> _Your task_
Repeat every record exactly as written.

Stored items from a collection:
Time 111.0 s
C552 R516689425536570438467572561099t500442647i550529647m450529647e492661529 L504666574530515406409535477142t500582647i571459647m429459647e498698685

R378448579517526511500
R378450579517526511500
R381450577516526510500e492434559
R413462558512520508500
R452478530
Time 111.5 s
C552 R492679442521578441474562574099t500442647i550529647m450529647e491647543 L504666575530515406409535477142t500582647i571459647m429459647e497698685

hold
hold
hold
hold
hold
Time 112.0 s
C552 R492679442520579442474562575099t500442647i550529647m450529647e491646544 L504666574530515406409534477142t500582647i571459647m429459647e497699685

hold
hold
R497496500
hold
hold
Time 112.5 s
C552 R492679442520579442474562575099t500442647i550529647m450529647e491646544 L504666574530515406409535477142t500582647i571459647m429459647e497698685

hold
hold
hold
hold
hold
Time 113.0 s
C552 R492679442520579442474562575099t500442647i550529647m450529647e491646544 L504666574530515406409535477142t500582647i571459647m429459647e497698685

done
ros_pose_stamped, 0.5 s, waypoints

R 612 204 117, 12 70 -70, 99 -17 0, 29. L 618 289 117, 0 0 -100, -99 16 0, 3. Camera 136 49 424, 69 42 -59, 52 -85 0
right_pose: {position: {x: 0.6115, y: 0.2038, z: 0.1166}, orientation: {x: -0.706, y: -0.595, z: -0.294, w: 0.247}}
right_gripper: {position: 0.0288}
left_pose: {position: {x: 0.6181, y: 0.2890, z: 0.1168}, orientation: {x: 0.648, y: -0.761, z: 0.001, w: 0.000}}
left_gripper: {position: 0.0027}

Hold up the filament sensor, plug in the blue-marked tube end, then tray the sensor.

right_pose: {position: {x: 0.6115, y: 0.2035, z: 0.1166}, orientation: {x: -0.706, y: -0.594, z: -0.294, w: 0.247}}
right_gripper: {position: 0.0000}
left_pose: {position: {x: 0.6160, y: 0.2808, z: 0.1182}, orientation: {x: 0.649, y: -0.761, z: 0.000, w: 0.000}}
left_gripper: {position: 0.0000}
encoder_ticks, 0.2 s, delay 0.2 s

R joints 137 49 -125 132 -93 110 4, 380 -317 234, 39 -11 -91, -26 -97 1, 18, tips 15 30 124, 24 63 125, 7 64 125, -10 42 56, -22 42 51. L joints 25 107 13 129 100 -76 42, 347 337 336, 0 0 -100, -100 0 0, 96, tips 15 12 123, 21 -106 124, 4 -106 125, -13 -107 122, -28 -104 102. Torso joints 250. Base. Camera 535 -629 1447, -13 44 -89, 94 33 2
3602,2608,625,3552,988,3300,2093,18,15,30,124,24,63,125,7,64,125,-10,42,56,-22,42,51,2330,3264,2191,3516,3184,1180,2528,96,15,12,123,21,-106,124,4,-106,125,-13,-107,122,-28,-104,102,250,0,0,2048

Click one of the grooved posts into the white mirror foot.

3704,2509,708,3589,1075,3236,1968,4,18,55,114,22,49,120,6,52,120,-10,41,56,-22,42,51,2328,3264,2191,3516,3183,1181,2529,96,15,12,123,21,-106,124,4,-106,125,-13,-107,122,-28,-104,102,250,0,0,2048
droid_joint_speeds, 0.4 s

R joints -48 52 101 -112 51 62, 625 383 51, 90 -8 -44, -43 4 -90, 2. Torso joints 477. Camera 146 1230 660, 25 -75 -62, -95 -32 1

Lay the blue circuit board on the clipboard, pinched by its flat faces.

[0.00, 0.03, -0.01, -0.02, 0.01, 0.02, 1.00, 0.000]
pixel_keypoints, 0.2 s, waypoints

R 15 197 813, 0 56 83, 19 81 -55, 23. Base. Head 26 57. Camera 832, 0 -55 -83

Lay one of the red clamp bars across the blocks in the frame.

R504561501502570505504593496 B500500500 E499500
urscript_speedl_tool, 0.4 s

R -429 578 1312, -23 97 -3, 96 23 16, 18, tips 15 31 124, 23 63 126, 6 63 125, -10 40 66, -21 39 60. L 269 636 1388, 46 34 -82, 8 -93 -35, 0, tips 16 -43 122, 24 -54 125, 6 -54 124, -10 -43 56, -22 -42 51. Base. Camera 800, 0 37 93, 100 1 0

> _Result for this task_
Time 111.0 s
C552 R516689425536570438467572561099t500442647i550529647m450529647e492661529 L504666574530515406409535477142t500582647i571459647m429459647e498698685

R378448579517526511500
R378450579517526511500
R381450577516526510500e492434559
R413462558512520508500
R452478530
Time 111.5 s
C552 R492679442521578441474562574099t500442647i550529647m450529647e491647543 L504666575530515406409535477142t500582647i571459647m429459647e497698685

hold
hold
hold
hold
hold
Time 112.0 s
C552 R492679442520579442474562575099t500442647i550529647m450529647e491646544 L504666574530515406409534477142t500582647i571459647m429459647e497699685

hold
hold
R497496500
hold
hold
Time 112.5 s
C552 R492679442520579442474562575099t500442647i550529647m450529647e491646544 L504666574530515406409535477142t500582647i571459647m429459647e497698685

hold
hold
hold
hold
hold
Time 113.0 s
C552 R492679442520579442474562575099t500442647i550529647m450529647e491646544 L504666574530515406409535477142t500582647i571459647m429459647e497698685

done
ros_pose_stamped, 0.5 s, waypoints

R 612 204 117, 12 70 -70, 99 -17 0, 29. L 618 289 117, 0 0 -100, -99 16 0, 3. Camera 136 49 424, 69 42 -59, 52 -85 0
right_pose: {position: {x: 0.6115, y: 0.2038, z: 0.1166}, orientation: {x: -0.706, y: -0.595, z: -0.294, w: 0.247}}
right_gripper: {position: 0.0288}
left_pose: {position: {x: 0.6181, y: 0.2890, z: 0.1168}, orientation: {x: 0.648, y: -0.761, z: 0.001, w: 0.000}}
left_gripper: {position: 0.0027}

Hold up the filament sensor, plug in the blue-marked tube end, then tray the sensor.

right_pose: {position: {x: 0.6115, y: 0.2035, z: 0.1166}, orientation: {x: -0.706, y: -0.594, z: -0.294, w: 0.247}}
right_gripper: {position: 0.0000}
left_pose: {position: {x: 0.6160, y: 0.2808, z: 0.1182}, orientation: {x: 0.649, y: -0.761, z: 0.000, w: 0.000}}
left_gripper: {position: 0.0000}
encoder_ticks, 0.2 s, delay 0.2 s

R joints 137 49 -125 132 -93 110 4, 380 -317 234, 39 -11 -91, -26 -97 1, 18, tips 15 30 124, 24 63 125, 7 64 125, -10 42 56, -22 42 51. L joints 25 107 13 129 100 -76 42, 347 337 336, 0 0 -100, -100 0 0, 96, tips 15 12 123, 21 -106 124, 4 -106 125, -13 -107 122, -28 -104 102. Torso joints 250. Base. Camera 535 -629 1447, -13 44 -89, 94 33 2
3602,2608,625,3552,988,3300,2093,18,15,30,124,24,63,125,7,64,125,-10,42,56,-22,42,51,2330,3264,2191,3516,3184,1180,2528,96,15,12,123,21,-106,124,4,-106,125,-13,-107,122,-28,-104,102,250,0,0,2048

Click one of the grooved posts into the white mirror foot.

3704,2509,708,3589,1075,3236,1968,4,18,55,114,22,49,120,6,52,120,-10,41,56,-22,42,51,2328,3264,2191,3516,3183,1181,2529,96,15,12,123,21,-106,124,4,-106,125,-13,-107,122,-28,-104,102,250,0,0,2048
droid_joint_speeds, 0.4 s

R joints -48 52 101 -112 51 62, 625 383 51, 90 -8 -44, -43 4 -90, 2. Torso joints 477. Camera 146 1230 660, 25 -75 -62, -95 -32 1

Lay the blue circuit board on the clipboard, pinched by its flat faces.

[0.00, 0.03, -0.01, -0.02, 0.01, 0.02, 1.00, 0.000]
pixel_keypoints, 0.2 s, waypoints

R 15 197 813, 0 56 83, 19 81 -55, 23. Base. Head 26 57. Camera 832, 0 -55 -83

Lay one of the red clamp bars across the blocks in the frame.

R504561501502570505504593496 B500500500 E499500
urscript_speedl_tool, 0.4 s

R -429 578 1312, -23 97 -3, 96 23 16, 18, tips 15 31 124, 23 63 126, 6 63 125, -10 40 66, -21 39 60. L 269 636 1388, 46 34 -82, 8 -93 -35, 0, tips 16 -43 122, 24 -54 125, 6 -54 124, -10 -43 56, -22 -42 51. Base. Camera 800, 0 37 93, 100 1 0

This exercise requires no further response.